Meet Like-Minded People While Improving Your Community
People often experience benefits of donating their time to a worthy nonprofit that go beyond just helping others. They can learn new skills, gain a sense of personal satisfaction, or even meet a like-minded special someone. Yet, volunteering rates saw a steady decline in the years leading up to 2016.
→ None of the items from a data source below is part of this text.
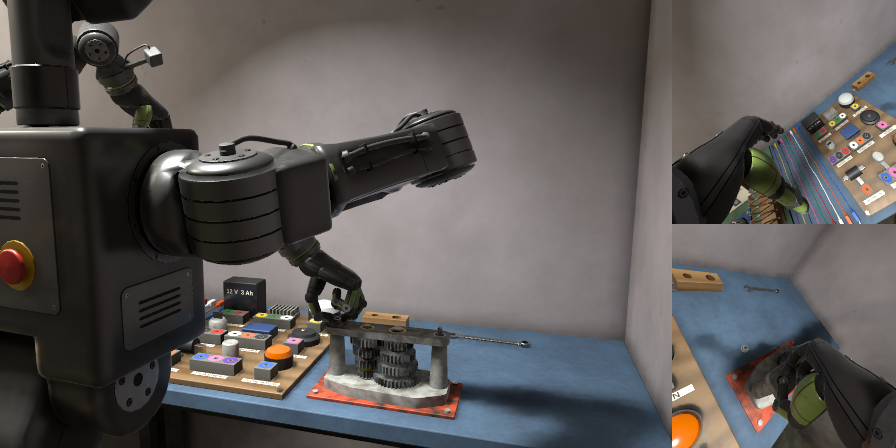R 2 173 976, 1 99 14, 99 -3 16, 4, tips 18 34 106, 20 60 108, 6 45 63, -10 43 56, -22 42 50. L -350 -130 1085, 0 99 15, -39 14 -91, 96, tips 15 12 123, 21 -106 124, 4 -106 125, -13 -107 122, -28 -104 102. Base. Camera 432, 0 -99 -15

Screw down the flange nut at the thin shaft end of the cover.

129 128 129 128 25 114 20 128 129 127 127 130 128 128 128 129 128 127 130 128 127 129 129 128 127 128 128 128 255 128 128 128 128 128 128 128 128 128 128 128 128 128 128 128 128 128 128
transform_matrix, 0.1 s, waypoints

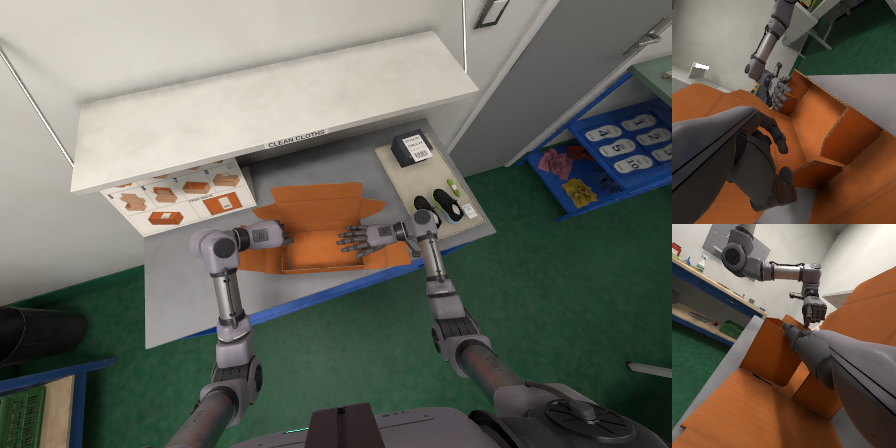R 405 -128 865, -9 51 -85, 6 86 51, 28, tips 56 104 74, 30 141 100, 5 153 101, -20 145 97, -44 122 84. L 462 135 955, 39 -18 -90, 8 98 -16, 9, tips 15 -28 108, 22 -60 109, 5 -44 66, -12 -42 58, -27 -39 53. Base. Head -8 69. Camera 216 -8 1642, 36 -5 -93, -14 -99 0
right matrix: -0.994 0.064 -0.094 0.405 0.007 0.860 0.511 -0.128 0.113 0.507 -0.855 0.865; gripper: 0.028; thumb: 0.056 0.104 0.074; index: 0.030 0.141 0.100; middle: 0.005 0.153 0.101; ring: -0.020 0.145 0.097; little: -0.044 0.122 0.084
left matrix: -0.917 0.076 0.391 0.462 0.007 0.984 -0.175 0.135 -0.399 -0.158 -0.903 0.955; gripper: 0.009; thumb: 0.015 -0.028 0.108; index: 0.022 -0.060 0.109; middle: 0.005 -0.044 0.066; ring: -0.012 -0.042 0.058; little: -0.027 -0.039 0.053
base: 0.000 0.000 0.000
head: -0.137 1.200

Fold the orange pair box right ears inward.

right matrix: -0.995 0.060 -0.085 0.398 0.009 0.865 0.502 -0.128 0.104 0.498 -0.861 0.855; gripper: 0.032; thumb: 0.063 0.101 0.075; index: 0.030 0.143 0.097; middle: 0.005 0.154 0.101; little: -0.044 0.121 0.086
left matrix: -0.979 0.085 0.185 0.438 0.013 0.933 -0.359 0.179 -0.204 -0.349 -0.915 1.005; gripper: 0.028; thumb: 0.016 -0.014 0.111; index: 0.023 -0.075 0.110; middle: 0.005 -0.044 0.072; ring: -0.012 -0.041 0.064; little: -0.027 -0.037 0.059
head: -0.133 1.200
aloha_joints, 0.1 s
VolunteerMatch made data-driven decisions based on those studies to attract more philanthropic people because the need for volunteers was greater than ever. Then, something shifted dramatically beginning in late 2016. Basil said the site noticed that the trend of decreased volunteerism was changing — fast.
“A third of the volunteers who responded to our survey indicated that the political climate was a motivation for them to volunteer. Almost 10% of volunteers said it inspired them to become volunteers for the first time.” — Basil Sadiq, the senior marketing manager for VolunteerMatch
“We noticed that with some of the highest days of traffic to VolunteerMatch.org in its history of our operation. Our website traffic increased as much as 70% following the presidential inauguration in 2017, leading to some of the highest days of traffic to VolunteerMatch.org in our organization’s history,” he said.
That made the site’s team question whether the political climate impacted the rate of volunteerism. They hired a volunteer engagement expert to conduct a scientific analysis. The study determined that the election played a pivotal role in encouraging people to help their communities.
“A third of the volunteers who responded to our survey indicated that the political climate was a motivation for them to volunteer,“ Basil said. “Almost 10% of volunteers said it inspired them to become volunteers for the first time.”
If politics doesn’t motivate you — perhaps finding someone who shares your passions will.